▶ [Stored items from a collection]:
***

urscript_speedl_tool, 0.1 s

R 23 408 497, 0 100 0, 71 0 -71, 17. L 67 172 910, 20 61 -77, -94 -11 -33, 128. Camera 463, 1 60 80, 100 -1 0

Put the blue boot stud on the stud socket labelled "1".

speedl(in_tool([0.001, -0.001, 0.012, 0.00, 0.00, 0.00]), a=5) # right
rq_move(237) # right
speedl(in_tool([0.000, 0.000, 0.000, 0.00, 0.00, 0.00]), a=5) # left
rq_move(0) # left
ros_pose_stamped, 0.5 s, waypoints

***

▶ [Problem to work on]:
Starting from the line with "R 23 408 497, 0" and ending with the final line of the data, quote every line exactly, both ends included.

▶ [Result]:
R 23 408 497, 0 100 0, 71 0 -71, 17. L 67 172 910, 20 61 -77, -94 -11 -33, 128. Camera 463, 1 60 80, 100 -1 0

Put the blue boot stud on the stud socket labelled "1".

speedl(in_tool([0.001, -0.001, 0.012, 0.00, 0.00, 0.00]), a=5) # right
rq_move(237) # right
speedl(in_tool([0.000, 0.000, 0.000, 0.00, 0.00, 0.00]), a=5) # left
rq_move(0) # left
ros_pose_stamped, 0.5 s, waypoints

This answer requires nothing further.